It was one year ago that almost everything changed. We have now completed a full year of a global pandemic. I’ll never forget when I heard some medical expert say back in May of 2020 that things might not get back to normal until August. He or she, I can’t remember which, didn’t mean this coming August, August 2021. They meant August of 2020! But way back in May of 2020, the thought that we would be living with all these new restrictions all the way through August, three more months, sounded unbelievable and overwhelming.
The last time we worshiped in the building in 2020 was March 15. We worshiped online the following two Sundays. We held our first Parking Lot Worship April 5, Palm Sunday. Unfortunately, the weather didn’t allow us to worship outside on Easter Sunday. But beginning in May, Parking Lot worship became the norm. To the best of my recollection, we were only rained out once, and that wasn’t until halfway through the service. (Thankfully, we made it through the sermon!?) We almost made it all the way through October out in the parking lot. Beginning on October 25, Reformation Sunday, it just got too cold, and we went back to Facebook Live worship.
Then came March! The COVID-19 numbers finally got low enough, and vaccines were becoming available. As I write this, we have been back inside the building for three weeks! Worship is definitely not the same as it used to be. Everyone is all spread out. (That is not actually all that new.) Everyone is wearing masks. Only three people sing. But as different as it is, it is a sign that we are slowly but surely getting back to normal.

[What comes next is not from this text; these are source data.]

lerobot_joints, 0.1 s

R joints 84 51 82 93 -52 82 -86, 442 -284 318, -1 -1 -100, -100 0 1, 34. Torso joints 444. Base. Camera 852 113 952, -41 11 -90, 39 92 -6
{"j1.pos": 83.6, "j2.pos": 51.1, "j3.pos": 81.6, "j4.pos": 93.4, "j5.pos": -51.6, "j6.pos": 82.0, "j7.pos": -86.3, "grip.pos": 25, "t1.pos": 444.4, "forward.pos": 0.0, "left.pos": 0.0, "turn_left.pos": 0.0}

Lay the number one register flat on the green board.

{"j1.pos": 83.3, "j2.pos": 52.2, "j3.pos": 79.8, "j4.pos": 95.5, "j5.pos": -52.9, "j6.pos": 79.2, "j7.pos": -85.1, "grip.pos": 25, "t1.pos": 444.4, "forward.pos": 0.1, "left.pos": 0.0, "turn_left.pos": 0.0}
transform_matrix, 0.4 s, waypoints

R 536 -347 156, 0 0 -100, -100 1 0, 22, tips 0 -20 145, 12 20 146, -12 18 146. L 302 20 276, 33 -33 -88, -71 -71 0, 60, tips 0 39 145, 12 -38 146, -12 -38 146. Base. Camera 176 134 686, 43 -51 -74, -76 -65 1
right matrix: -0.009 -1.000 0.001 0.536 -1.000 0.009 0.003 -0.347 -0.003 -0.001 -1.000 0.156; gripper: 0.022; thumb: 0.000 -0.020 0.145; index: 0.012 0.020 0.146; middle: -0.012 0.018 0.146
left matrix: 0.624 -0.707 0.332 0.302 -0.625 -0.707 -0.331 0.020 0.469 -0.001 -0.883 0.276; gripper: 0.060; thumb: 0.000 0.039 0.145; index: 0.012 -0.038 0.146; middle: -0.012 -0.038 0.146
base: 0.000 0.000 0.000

As we contemplate getting back to normal, I think we should seriously ask ourselves: Do we really want everything about our worship life together to go back to the exact ways we were doing it when we left the building last March? Of course, there are some obvious things we want to get back to: no more masks, children in the PrayGround, everyone singing together. I fear if we blindly go back to the ways we’ve always done things, we will have squander a rare opportunity.

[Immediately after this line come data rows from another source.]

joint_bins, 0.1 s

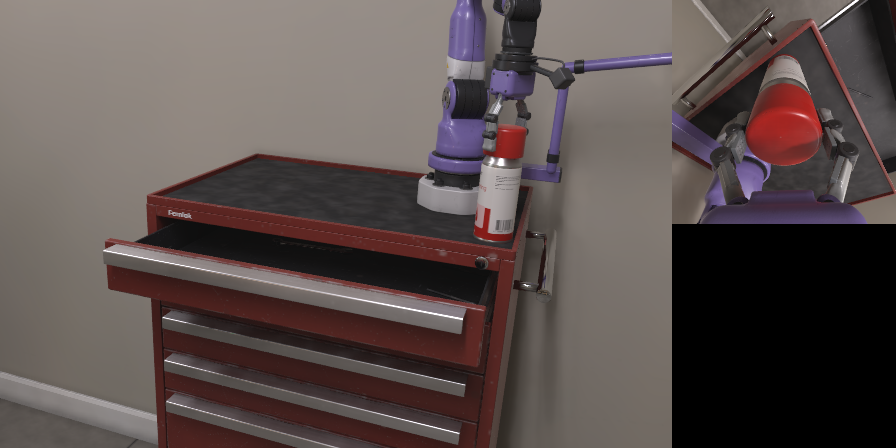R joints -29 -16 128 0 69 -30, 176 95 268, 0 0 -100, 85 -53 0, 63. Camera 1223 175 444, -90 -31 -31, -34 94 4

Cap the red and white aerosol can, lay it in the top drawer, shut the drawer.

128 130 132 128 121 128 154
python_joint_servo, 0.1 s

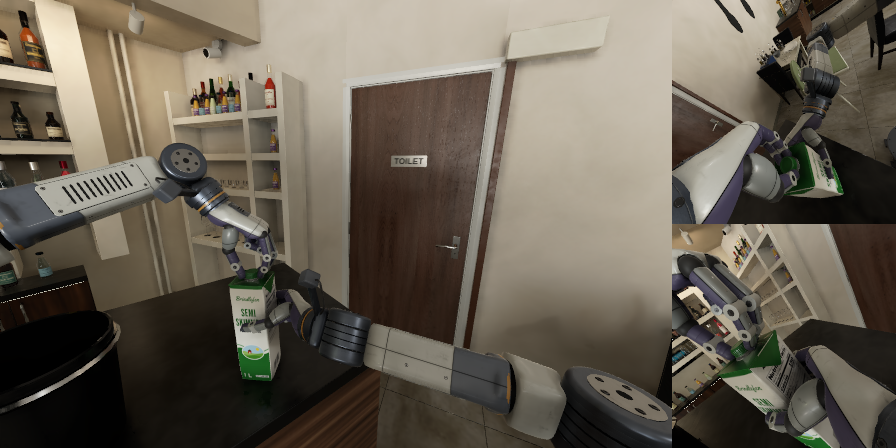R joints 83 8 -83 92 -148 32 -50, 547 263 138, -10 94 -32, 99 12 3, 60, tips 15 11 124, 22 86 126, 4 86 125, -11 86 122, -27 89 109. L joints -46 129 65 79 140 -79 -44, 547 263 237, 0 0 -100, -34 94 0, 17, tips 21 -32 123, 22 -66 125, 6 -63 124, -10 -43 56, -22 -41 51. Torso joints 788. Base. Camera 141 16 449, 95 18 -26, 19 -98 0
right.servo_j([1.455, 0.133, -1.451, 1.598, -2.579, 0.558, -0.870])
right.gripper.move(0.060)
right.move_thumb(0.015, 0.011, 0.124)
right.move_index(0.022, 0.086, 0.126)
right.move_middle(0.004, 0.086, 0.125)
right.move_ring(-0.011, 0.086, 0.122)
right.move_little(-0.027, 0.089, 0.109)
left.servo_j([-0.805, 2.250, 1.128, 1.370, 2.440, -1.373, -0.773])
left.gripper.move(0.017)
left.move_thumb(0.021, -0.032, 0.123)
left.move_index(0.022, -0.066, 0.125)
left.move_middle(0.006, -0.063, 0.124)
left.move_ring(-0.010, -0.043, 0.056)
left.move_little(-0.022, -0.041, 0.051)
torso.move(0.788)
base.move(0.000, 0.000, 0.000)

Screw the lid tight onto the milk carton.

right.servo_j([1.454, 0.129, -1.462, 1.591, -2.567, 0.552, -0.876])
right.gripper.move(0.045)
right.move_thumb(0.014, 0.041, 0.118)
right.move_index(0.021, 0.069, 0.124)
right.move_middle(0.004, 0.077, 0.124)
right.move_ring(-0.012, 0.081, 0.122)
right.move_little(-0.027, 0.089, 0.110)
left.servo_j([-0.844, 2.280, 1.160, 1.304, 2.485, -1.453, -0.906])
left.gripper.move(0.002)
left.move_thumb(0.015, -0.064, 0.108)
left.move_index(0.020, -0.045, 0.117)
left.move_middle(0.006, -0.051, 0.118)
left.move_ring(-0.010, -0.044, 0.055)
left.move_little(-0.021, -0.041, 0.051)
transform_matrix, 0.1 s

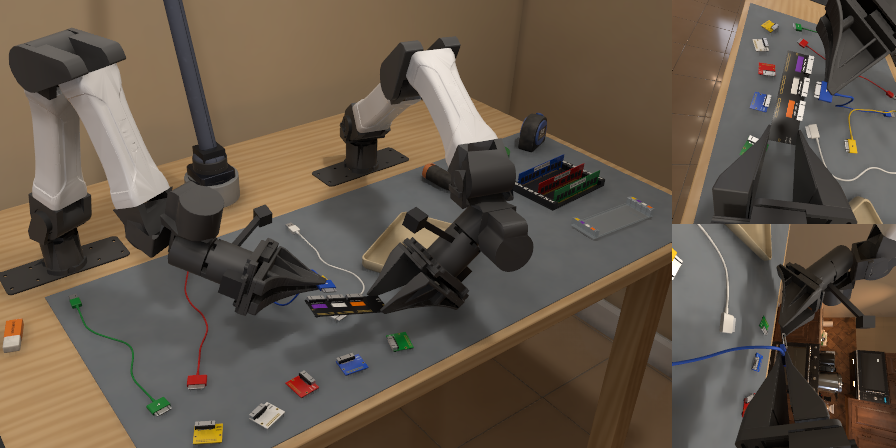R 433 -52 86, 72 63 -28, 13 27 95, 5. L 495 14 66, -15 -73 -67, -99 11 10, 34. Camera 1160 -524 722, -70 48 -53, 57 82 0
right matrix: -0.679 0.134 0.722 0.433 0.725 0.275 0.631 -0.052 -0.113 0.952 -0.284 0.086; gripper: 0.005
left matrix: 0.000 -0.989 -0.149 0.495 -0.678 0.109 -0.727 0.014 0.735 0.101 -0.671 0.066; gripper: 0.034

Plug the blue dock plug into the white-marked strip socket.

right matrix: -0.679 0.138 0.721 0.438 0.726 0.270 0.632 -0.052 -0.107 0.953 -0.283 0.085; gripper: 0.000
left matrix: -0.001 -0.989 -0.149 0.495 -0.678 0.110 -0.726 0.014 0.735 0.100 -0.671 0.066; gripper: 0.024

Making changes to a congregation’s worship life is always fraught with danger. Which is why changes in worship rarely happen. However, we have been forced to make radical changes to our worship life for an entire year. And we can’t go back to normal right now even if we wanted to. As I see it, we have at least a couple of months before going back to normal is even an option. I believe we should take advantage of this transition time to think, talk and pray about what our worship life should look like whenever things do get back to normal.
Easter is almost upon us. Easter is about new life, new possibilities, new ways of seeing what God is up to in our lives, our community, and our world. What has a year of worshiping from our couches, our cars, our lawn chairs taught us about what is really important in worship? What have we truly missed? What new things have we discovered? What are ways we can make worship more meaningful?
I invite and encourage you to begin thinking, praying, and talking to one another about our worship life at Holy Cross. I have no idea where this may lead us. I do trust that God will lead and guide us as we wrestle with these questions.